Various Grievances That Affect Us All But Mostly Me Specifically

Shani Silver
3 min readMar 17, 2022


Photo of the Carousel Bar in New Orleans by the author.

Regardless of your spiritual beliefs, I didn’t ask to be here. You might think of it as “having a baby,” but I view it as deciding that a whole new person has to pay taxes now. I’m living on a planet with spiders not of my own free will and I’m upset about it. And as I currently find myself without anyone to bitch to, I’ve decided that listening to me is now your job. See? You don’t like it when other people make decisions for you, either.

Here are various grievances that undoubtedly affect us all but since I don’t know all of you I’m going to assume that this shit bothers me more than anyone else alive. Feel free to add your own below.

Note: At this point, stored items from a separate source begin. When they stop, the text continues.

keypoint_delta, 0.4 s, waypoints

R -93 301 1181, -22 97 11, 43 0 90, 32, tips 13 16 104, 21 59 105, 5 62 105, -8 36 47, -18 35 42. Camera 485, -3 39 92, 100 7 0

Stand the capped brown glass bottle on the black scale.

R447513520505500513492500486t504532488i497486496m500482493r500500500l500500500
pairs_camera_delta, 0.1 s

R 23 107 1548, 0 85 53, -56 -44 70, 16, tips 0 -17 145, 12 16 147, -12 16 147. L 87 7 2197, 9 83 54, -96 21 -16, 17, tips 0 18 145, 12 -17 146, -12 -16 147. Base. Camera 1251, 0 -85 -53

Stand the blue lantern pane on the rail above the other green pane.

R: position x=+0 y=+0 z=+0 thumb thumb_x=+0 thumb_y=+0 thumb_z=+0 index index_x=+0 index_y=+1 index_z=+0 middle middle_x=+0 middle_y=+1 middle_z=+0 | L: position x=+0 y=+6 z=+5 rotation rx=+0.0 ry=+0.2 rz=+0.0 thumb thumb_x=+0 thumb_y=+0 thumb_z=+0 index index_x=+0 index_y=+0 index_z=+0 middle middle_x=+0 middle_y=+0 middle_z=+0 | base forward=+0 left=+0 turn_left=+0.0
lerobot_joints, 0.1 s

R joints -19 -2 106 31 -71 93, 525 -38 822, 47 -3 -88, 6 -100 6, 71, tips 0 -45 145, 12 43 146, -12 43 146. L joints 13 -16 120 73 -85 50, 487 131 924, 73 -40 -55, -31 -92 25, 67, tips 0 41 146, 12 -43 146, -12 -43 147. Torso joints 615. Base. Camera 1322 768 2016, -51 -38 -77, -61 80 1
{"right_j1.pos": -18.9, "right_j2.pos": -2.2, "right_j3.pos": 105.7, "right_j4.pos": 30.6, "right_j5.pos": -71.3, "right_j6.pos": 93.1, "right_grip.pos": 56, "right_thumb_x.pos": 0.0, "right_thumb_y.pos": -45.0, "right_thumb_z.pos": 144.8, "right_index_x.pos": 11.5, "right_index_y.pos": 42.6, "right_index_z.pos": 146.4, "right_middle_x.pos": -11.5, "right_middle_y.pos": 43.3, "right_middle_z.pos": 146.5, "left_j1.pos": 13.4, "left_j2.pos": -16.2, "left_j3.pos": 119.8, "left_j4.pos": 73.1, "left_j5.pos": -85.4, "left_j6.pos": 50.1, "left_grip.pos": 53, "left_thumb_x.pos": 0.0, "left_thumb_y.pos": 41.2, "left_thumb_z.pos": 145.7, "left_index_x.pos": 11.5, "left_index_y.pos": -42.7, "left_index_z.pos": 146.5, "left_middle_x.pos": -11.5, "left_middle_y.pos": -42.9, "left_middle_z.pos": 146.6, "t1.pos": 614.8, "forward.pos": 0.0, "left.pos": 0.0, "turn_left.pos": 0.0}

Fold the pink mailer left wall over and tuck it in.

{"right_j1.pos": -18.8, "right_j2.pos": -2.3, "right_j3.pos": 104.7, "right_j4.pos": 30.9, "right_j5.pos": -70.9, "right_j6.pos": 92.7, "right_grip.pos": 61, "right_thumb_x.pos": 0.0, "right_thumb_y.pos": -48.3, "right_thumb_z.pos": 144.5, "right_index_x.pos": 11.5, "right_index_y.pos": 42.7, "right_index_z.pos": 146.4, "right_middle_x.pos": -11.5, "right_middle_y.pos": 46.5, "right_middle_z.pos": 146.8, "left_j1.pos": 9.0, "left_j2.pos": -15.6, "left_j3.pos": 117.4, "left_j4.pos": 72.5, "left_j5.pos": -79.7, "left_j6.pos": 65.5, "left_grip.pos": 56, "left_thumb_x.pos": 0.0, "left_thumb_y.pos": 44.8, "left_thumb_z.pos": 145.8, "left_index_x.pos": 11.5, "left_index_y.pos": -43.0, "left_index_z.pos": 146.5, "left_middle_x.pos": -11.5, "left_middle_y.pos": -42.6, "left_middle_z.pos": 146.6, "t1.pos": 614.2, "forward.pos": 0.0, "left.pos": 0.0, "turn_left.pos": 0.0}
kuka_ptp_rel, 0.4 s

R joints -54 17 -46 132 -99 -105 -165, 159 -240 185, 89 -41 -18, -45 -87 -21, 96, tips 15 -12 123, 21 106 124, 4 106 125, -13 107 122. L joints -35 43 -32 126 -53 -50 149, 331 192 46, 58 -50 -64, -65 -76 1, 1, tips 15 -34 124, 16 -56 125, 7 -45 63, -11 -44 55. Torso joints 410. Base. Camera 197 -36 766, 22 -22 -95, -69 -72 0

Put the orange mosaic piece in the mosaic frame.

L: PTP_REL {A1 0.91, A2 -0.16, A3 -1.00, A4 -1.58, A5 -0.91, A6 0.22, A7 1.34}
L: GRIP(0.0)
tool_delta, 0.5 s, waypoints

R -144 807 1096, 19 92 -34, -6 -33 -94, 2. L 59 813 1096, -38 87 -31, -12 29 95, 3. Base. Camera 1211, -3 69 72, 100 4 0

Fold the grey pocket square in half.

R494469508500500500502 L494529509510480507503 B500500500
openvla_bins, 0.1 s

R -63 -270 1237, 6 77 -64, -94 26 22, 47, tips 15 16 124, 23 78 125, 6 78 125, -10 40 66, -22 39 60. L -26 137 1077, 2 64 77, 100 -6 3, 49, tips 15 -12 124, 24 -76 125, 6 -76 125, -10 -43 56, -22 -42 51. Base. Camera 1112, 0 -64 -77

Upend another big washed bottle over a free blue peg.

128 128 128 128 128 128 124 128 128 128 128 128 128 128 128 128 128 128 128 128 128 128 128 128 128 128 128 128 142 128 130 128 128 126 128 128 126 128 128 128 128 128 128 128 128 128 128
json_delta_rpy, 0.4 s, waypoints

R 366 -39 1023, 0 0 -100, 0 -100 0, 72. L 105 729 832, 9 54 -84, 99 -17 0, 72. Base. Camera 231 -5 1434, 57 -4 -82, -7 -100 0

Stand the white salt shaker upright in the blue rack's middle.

  • The one solitary driblet of water that works its way down your sleeve, even if you’ve pushed said sleeve up to your fucking elbow, while you’re washing your face at the sink. And if you make a move to stop it, all you’ll do is spread more water AND soap.
  • Stepping on a droplet of water the moment after you put on a clean pair of socks.
  • Hand soap that squirts out in every direction possible other than into your hand which is placed precisely at the soap spout’s mouth.
  • When you highlight a sentence to delete and then on your way to the delete button everything BUT that sentence is highlighted instead for no fucking reason and you were moving quickly so it deletes and you’re just left with the shit you didn’t want in the first place.
  • When a fresh contact lens that you’ve literally just removed from the packaging somehow acquires a stowaway fiber fragment within the span of milliseconds as it travels on your fingertip to your eyeball , causing one of the most un-ignorable kinds of discomfort there is.
  • When I bake cookies the scent around my home is isolated to the kitchen only and lasts for about ten minutes but if I roast something with garlic my entire house stinks for a month.
  • When eye cream packaging reads “avoid eye area.”
  • Snagging clothing on anything such that it hinders your forward movement.
  • Drawers that will not stay closed and doors that will not stay open existing in the same fucking dwelling.